Predictive Models Based on Disjointed Feature Sets for Applications in Biomedicine and Cyber Security

Todd Wasson (15-ERD-053)

Abstract

From electronic medical records to smart cities to computer network traffic monitoring, technological advances have enabled the collection of increasingly massive data sets. The ability to model the systems represented by these data, and especially to make predictions about these systems, can provide immeasurable benefits. In healthcare, for example, accurate and timely prediction of hospitalized patients' future condition would allow better allocation of resources, potentially saving thousands of lives and substantially reducing hospital costs. Within cyber security, effective modeling of network traffic can help identify suspicious behavior and predict and prevent cyber attacks. While the field of big-data analytics has seen substantial advances, it has not kept pace with data-collection advances. Making sense of these data sets and extracting useful information from them remains a challenge. We will develop a framework and a tool set for learning from increasingly prevalent "messy" real-world data, which is often incomplete, heterogeneous, and high-dimensional. Messy data is presently modeled in parts via existing techniques capable of handling a subset of the data, or worse, is discarded outright. We intend to develop models and tools as well as applications for critical data domains. We will develop three independent but complementary tools en route to a unified approach, using cutting-edge cluster computing. The methodological development will be motivated by, and applied to, data sets within healthcare via collaboration with the Kaiser Permanente Medical Groups, as well as to cyber security, with an eye on generalization to other domains.

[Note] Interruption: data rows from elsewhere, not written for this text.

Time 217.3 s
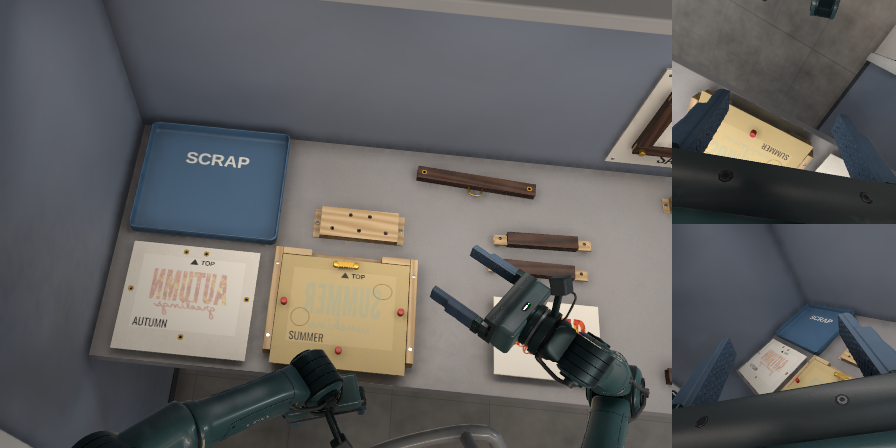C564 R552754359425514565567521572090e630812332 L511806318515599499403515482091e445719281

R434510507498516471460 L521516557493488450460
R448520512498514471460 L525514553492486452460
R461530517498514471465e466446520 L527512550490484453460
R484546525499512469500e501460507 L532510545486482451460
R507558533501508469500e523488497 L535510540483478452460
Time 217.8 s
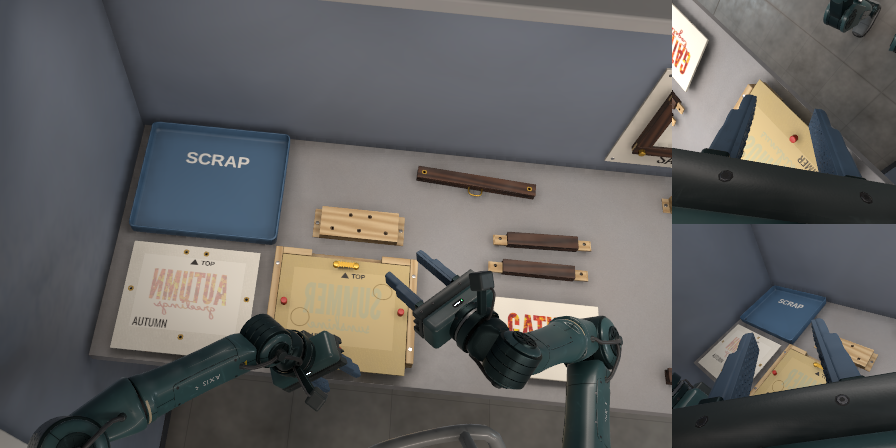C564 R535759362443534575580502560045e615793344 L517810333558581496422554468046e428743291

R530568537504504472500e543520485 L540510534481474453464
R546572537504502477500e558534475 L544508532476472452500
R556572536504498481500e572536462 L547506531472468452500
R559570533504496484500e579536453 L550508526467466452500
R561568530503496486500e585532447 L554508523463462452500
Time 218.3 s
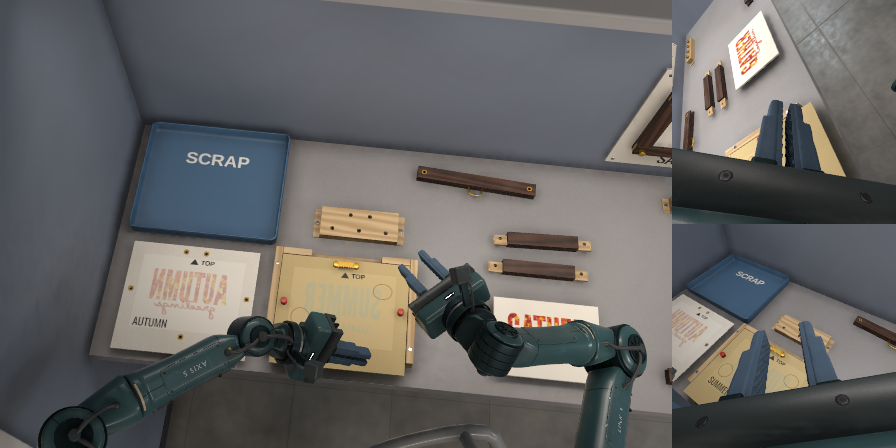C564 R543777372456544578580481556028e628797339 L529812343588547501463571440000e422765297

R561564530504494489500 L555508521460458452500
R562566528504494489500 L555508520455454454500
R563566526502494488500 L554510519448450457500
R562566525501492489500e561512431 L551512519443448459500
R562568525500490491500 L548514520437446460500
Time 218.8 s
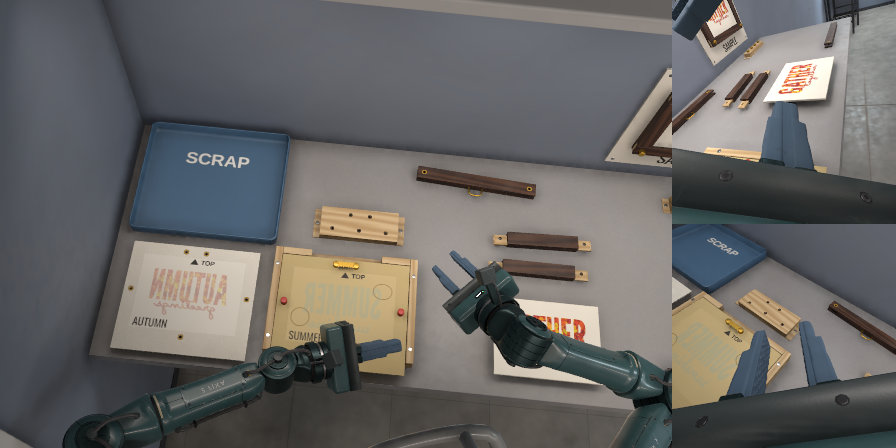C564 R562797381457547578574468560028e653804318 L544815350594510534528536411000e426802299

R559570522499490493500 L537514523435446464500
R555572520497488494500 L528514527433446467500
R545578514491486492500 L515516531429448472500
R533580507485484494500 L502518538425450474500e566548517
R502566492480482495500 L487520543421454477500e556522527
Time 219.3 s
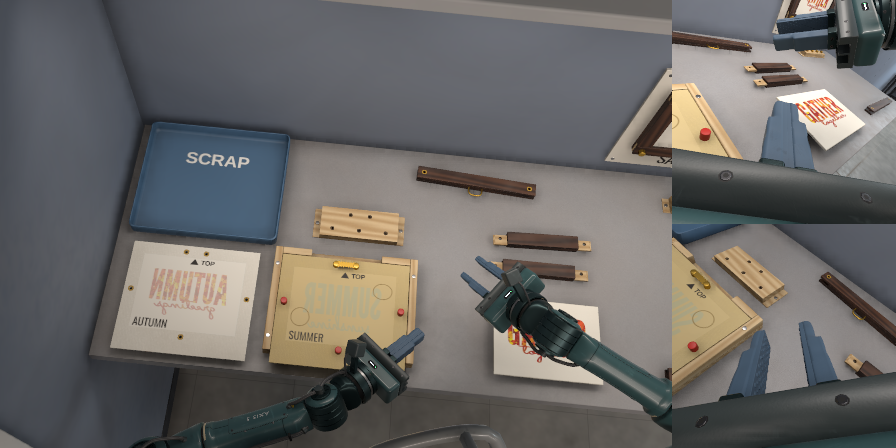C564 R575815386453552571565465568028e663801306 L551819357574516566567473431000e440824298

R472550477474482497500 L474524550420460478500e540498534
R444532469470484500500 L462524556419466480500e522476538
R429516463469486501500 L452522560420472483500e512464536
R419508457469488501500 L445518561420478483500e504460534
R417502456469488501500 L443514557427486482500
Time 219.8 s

We expect to develop novel statistical modeling capabilities and tools and ultimately merge these disparate tools and capabilities together to create a cohesive unit. The resulting tools will enable quantifiable prediction based on arbitrary subsets of data, allowing both learning and predictive tasks to fully utilize entire data sets instead of requiring complete observations. Specifically, we will develop the first software tools for (1) modeling time-series data points (a set of observations collected sequentially in time) and nontemporal data together, (2) feature selection on time-series and heterogeneous data together, (3) learning from heterogeneous time-series data with nonrandom missing data, and (4) performing all of these tasks jointly across problem domains. We expect to show significant impact with application to biomedical clinical data, yielding a deployable tool to improve hospitalized patient care. In addition, our software will be relevant to cyber security data, yielding hitherto impossible inference on heterogeneous, potentially unreliably gathered network-sensor data.

Mission Relevance

Harvesting the full potential of important data sets, including cyber and electronic medical record data, and developing a generalized analytic capability that can be broadly applied to other areas of interest to LLNL is aligned with the Laboratory's core competency in high-performance computing, simulation, and data science. The challenges of big data sweep across all mission areas, and immense needs exist to improve capabilities to extract knowledge and insight from large, complex collections of data. Our research also supports the strategic focus area in cyber security, space, and intelligence through predictive analysis of the behavior of complex systems.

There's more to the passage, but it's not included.